There was a Carolyn Hax chat at the Post today, and I always know I can widen my perspective and come away a little better person for reading her peacemaking.

Or she’ll tell it to you straight when you need to hear it.

A woman wrote in, an avid gardener with pollenizers here, veggies there, an herb garden on the side. They’d bought the house three years ago. Her mother had found out she was terminally ill and so dug up her own sage and thyme bushes and gifted them to her daughter for her new house before she passed.

The writer’s father-in-law hated her yard and was not shy about saying so.

And so while the couple was away on vacation, he paid someone to come over to their house, rip out the front and side yards and replace them with what he thought it ought to look like. Why plant flowers when you can have neatly edged mulch?

She was furious and he was furious at her for not being grateful, after all, he’d spent a lot of money on this.

Carolyn was furious, too. She said taking the woman’s husband up on the offer to replant her things together as much as possible would be putting her marriage first and she said if she were going to offer any advice on this that’s what it would be, but no, she most certainly did not have to apologize to her FIL!

At the end of the chat she said her responses were being slow because she had never had so many people write in in response to a question before–all in defense of that poor gardener grieving her mother and those lost plants and connections.

Former copyeditor that I am, I noticed that pollenizer and pollinator were both used in their conversation.

I had to go check that out.

Pollinator is something that conveys pollen from flower to flower. Pollenizer is a plant that offers pollen, that feeds the bees and the hummingbirds.

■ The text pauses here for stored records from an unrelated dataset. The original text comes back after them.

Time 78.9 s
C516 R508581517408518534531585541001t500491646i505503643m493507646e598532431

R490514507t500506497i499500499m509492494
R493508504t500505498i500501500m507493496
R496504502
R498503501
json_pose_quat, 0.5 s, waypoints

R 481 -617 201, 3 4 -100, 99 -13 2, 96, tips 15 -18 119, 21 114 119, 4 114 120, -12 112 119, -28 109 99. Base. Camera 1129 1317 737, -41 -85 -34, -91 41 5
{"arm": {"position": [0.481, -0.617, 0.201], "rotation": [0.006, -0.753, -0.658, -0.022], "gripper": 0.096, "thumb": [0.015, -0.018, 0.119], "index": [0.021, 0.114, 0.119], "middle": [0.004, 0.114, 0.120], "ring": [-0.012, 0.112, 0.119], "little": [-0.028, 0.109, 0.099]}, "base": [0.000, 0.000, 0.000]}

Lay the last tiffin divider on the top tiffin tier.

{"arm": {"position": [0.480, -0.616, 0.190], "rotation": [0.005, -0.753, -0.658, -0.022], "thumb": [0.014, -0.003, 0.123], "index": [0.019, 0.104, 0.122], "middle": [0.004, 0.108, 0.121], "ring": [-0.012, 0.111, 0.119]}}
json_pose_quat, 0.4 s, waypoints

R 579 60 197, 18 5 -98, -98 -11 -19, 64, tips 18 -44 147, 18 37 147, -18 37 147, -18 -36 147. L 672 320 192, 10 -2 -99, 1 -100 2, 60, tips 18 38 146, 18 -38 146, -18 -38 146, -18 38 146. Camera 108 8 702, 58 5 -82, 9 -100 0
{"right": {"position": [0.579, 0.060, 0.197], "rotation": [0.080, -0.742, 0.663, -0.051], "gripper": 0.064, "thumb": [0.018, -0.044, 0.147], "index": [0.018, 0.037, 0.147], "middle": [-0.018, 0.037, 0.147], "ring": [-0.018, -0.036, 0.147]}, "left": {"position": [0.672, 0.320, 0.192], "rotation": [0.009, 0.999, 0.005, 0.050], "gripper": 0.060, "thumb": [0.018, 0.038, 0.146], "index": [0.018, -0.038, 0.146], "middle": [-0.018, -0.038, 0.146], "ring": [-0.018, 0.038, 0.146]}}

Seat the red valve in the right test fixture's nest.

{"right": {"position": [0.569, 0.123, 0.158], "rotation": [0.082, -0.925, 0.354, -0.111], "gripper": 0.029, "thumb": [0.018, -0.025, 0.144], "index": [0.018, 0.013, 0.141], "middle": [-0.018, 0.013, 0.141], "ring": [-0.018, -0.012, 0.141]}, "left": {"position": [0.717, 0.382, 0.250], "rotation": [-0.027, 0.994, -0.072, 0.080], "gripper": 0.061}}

My Stella cherry is a pollenizer for itself but not for my tart English Morello. Got it.

I mentioned the letter to my husband. My easygoing, always-look-at-both-sides husband.

MOVE, he said with emotion, surprising me. There can be no communication with someone who willfully will not hear you like that.

Move to where he cannot easily reach you to trespass like that ever again?

YES.

That had been my first thought, too.

But then (in our case it was a bad boss, not a relative) 38 years ago, we did exactly that.